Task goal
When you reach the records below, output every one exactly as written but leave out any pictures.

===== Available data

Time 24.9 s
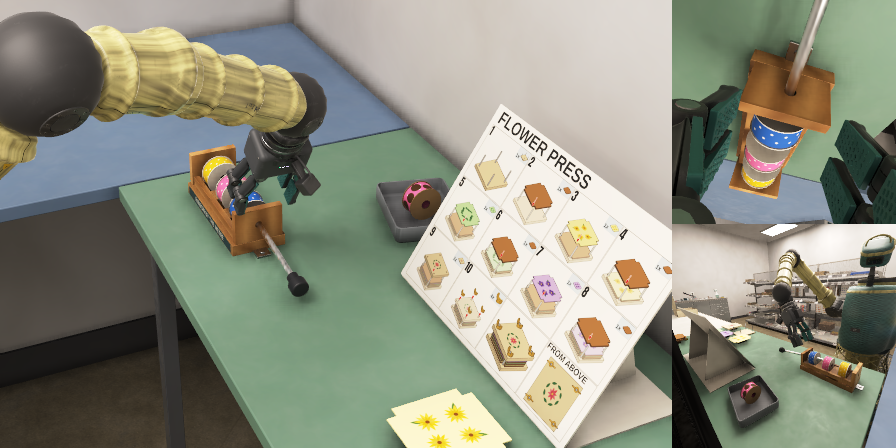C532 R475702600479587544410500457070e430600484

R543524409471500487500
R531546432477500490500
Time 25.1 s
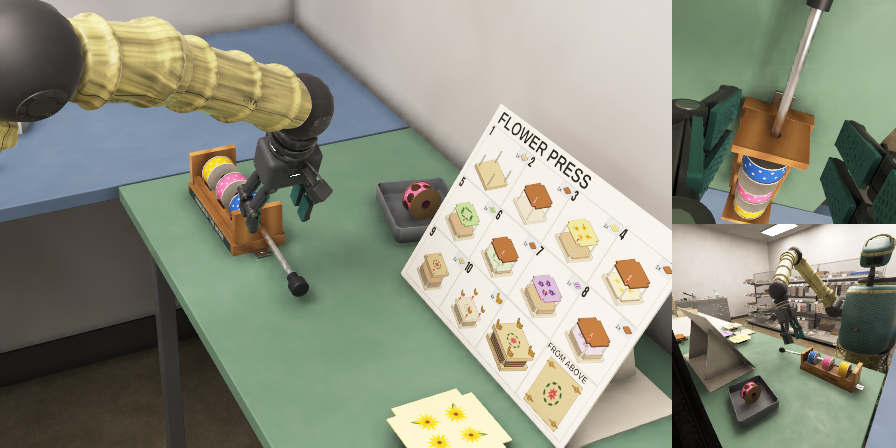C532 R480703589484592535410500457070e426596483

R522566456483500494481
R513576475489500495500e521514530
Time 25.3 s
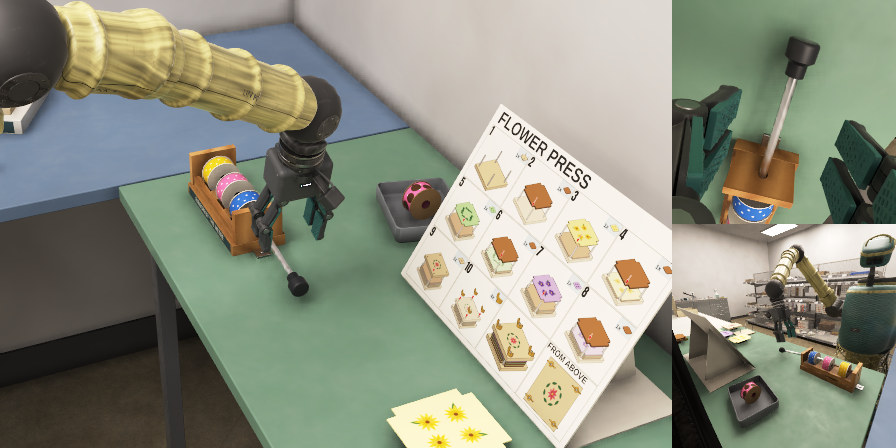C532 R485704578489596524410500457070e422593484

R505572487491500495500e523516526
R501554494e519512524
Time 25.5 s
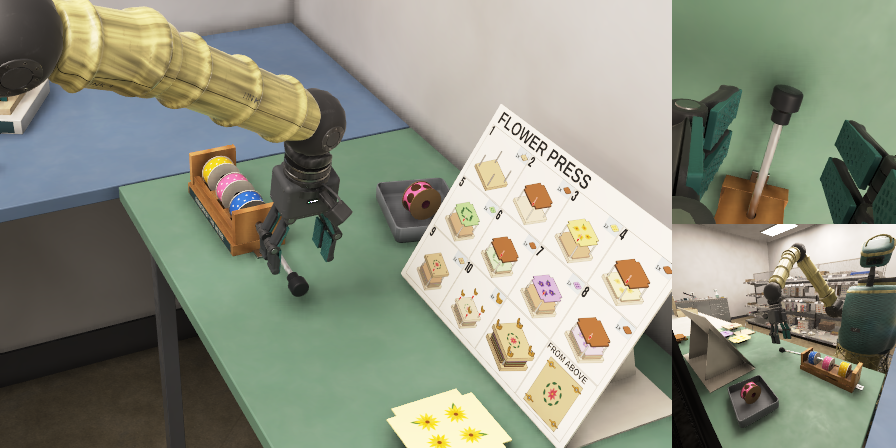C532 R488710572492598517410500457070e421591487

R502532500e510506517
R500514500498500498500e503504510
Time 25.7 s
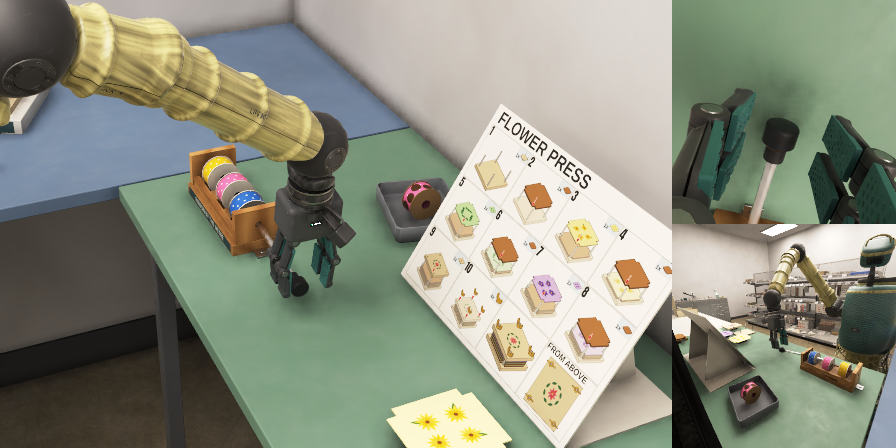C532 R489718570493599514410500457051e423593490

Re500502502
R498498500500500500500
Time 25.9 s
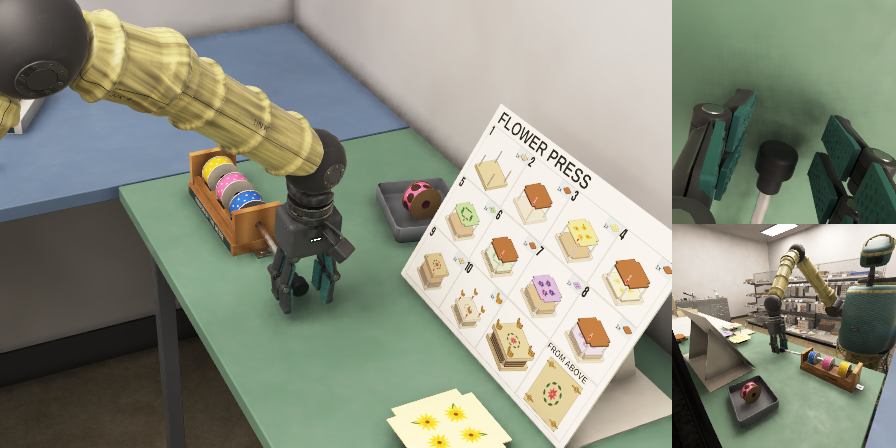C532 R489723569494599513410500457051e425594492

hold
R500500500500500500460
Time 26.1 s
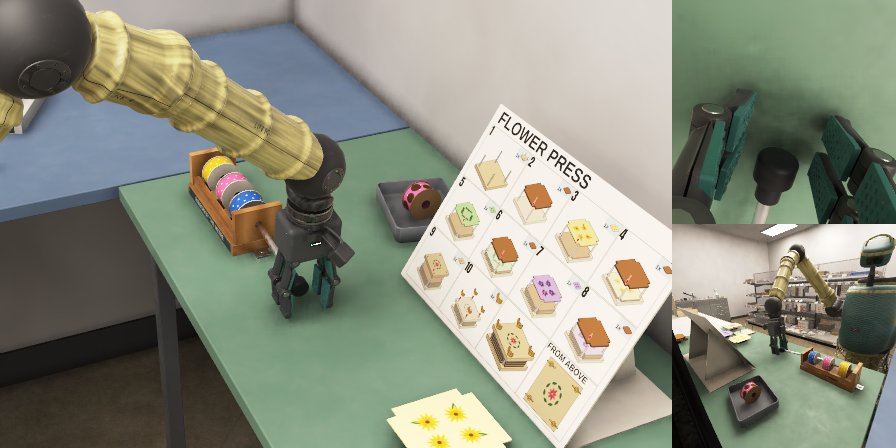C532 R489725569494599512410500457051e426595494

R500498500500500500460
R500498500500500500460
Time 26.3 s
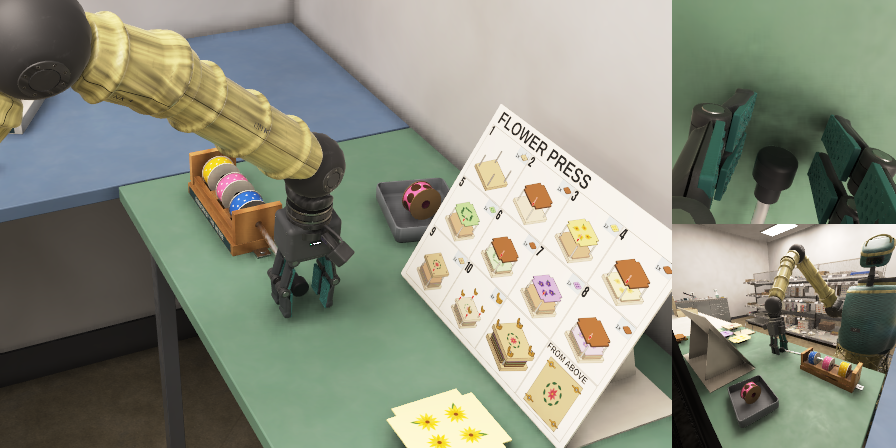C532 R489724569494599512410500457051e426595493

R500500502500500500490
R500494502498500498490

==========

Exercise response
Time 24.9 s
C532 R475702600479587544410500457070e430600484

R543524409471500487500
R531546432477500490500
Time 25.1 s
C532 R480703589484592535410500457070e426596483

R522566456483500494481
R513576475489500495500e521514530
Time 25.3 s
C532 R485704578489596524410500457070e422593484

R505572487491500495500e523516526
R501554494e519512524
Time 25.5 s
C532 R488710572492598517410500457070e421591487

R502532500e510506517
R500514500498500498500e503504510
Time 25.7 s
C532 R489718570493599514410500457051e423593490

Re500502502
R498498500500500500500
Time 25.9 s
C532 R489723569494599513410500457051e425594492

hold
R500500500500500500460
Time 26.1 s
C532 R489725569494599512410500457051e426595494

R500498500500500500460
R500498500500500500460
Time 26.3 s
C532 R489724569494599512410500457051e426595493

R500500502500500500490
R500494502498500498490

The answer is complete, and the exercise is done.